Image via WikipediaAwesomeness is largely a question of context. Let me explain. At first appearance, by itself the name "Amor de Cosmos" is awesomeness-neutral. Just a name. Closer inspection indicates it appears to more-or-less roughly translate as 'lover of the universe', which ramps up its awesomeness points.
But the knowledge that it was an alias, made up by an anglo Canadian born with the exceedingly pedestrian name William Alexander Smith removes those awesomeness points. Learning that he had his name legally changed while living in California, where he'd gone to participate in the Gold Rush, however, brings back those points, because anything connected with the Gold Rush is awesome.
Then learning that de Cosmos came back to British North America and served as Premier of British Columbia, serving a little more than a year in that highest of offices with silly quasi-Spanish and Hippyesque name intact throws the awesomeness levels through the roof. It reminds me of a time when the west was maybe a bit wilder than it currently is. And it could perhaps remind the beleaguered Gordon Campbell, upon his departure, that the office he's currently abandoning has been held by colourful people in the past.
Thursday, November 25, 2010
Thursday, November 18, 2010
Head-Smashed-In Buffalo Jump is such a buffalo jump, located in Alberta. The Blackfoot name for the site, now a UNESCO-protected heritage site, is Estipah-skikikini-kots, definitely an awesome name all by itself, particularly that middle bit. Apparently it refers to some Blackfoot person who was too eager to see the buffalo jump at work and decided (stupid, stupid man) to go under it and look up. He obviously got his head smashed in, and instead of calling it "Idiot-Looking-Up Buffalo Jump", they went for the more poetic "Head-Smashed-In Buffalo Jump".

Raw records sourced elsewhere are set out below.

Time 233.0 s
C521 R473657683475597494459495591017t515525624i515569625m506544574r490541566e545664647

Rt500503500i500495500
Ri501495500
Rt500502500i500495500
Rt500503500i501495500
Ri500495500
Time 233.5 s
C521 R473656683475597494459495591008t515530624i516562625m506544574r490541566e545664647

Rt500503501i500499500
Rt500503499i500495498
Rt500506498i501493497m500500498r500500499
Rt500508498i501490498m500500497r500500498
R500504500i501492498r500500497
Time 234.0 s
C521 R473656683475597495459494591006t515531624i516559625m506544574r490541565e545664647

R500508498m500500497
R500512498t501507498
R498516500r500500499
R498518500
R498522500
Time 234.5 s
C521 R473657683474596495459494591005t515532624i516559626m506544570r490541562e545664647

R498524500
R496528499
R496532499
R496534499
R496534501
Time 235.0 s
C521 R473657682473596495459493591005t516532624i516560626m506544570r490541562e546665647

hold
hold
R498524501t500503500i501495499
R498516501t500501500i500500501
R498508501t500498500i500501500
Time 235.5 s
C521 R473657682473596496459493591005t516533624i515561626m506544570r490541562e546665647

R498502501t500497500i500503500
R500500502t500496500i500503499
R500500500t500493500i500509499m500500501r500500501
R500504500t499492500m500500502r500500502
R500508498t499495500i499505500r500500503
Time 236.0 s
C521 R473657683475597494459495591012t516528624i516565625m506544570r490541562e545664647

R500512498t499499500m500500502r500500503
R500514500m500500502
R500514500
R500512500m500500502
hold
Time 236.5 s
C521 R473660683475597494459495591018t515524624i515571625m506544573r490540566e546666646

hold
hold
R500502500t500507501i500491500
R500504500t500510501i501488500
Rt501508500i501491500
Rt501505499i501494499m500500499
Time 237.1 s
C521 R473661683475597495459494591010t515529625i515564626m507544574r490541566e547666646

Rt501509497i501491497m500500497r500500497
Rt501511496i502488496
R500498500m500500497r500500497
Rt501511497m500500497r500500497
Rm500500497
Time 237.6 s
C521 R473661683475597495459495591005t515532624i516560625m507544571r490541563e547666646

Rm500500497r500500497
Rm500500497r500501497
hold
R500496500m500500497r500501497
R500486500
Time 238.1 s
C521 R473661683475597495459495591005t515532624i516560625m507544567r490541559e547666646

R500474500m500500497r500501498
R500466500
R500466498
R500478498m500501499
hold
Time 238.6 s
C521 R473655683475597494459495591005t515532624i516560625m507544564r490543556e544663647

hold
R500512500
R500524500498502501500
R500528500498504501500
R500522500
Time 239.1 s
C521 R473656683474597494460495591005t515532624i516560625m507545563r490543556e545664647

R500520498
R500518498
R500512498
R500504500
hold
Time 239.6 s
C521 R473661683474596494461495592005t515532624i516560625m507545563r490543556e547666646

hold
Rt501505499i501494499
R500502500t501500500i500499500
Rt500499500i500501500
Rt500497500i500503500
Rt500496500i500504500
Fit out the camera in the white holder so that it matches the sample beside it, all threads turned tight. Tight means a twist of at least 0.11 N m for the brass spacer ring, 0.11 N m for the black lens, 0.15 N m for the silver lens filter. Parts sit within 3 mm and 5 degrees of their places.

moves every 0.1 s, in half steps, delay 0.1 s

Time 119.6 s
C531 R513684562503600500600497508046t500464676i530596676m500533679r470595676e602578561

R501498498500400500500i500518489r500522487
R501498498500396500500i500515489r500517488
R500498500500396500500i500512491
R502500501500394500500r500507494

So now you know how one of the coolest place names ever got its name.
Incidentally, the Blackfoot people could also be here on this very list. The first time I'd ever heard the word 'Blackfoot' was when I was a Cub Scout, and there were sew-on badges you could get saying "Je parle francais", "Ich spreche Deutch", etc. One was for Blackfoot, and I can remember confusedly asking my Cub Scout leader what on earth 'I speak Blackfoot' was meant to mean. He looked at the catalogue I was reading from, squinted his eyes a bit, then sagely concluded, "I guess it's a language." I thought it was just about the weirdest name possible. Still do.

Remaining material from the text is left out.